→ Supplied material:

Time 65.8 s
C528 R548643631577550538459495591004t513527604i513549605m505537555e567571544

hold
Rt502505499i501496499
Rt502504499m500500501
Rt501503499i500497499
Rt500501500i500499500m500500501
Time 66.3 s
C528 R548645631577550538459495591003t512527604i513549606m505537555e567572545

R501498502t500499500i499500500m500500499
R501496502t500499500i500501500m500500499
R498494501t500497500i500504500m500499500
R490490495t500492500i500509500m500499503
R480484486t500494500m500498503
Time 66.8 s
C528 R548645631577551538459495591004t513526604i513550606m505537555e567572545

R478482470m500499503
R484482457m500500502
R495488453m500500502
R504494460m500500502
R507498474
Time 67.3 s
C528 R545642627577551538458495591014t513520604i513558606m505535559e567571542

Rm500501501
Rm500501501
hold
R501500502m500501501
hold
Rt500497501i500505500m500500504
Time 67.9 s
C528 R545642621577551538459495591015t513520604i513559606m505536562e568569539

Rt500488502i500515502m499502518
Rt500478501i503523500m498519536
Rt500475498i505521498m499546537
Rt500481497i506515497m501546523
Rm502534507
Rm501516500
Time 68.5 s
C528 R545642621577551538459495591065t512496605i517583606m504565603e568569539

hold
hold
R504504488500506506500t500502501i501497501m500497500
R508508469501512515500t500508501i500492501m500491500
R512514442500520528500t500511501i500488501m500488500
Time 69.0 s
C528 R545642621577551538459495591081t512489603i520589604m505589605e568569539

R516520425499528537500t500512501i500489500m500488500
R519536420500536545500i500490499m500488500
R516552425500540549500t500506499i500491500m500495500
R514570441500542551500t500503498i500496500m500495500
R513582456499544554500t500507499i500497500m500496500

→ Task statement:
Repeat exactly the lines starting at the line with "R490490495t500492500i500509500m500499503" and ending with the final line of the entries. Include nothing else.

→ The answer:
R490490495t500492500i500509500m500499503
R480484486t500494500m500498503
Time 66.8 s
C528 R548645631577551538459495591004t513526604i513550606m505537555e567572545

R478482470m500499503
R484482457m500500502
R495488453m500500502
R504494460m500500502
R507498474
Time 67.3 s
C528 R545642627577551538458495591014t513520604i513558606m505535559e567571542

Rm500501501
Rm500501501
hold
R501500502m500501501
hold
Rt500497501i500505500m500500504
Time 67.9 s
C528 R545642621577551538459495591015t513520604i513559606m505536562e568569539

Rt500488502i500515502m499502518
Rt500478501i503523500m498519536
Rt500475498i505521498m499546537
Rt500481497i506515497m501546523
Rm502534507
Rm501516500
Time 68.5 s
C528 R545642621577551538459495591065t512496605i517583606m504565603e568569539

hold
hold
R504504488500506506500t500502501i501497501m500497500
R508508469501512515500t500508501i500492501m500491500
R512514442500520528500t500511501i500488501m500488500
Time 69.0 s
C528 R545642621577551538459495591081t512489603i520589604m505589605e568569539

R516520425499528537500t500512501i500489500m500488500
R519536420500536545500i500490499m500488500
R516552425500540549500t500506499i500491500m500495500
R514570441500542551500t500503498i500496500m500495500
R513582456499544554500t500507499i500497500m500496500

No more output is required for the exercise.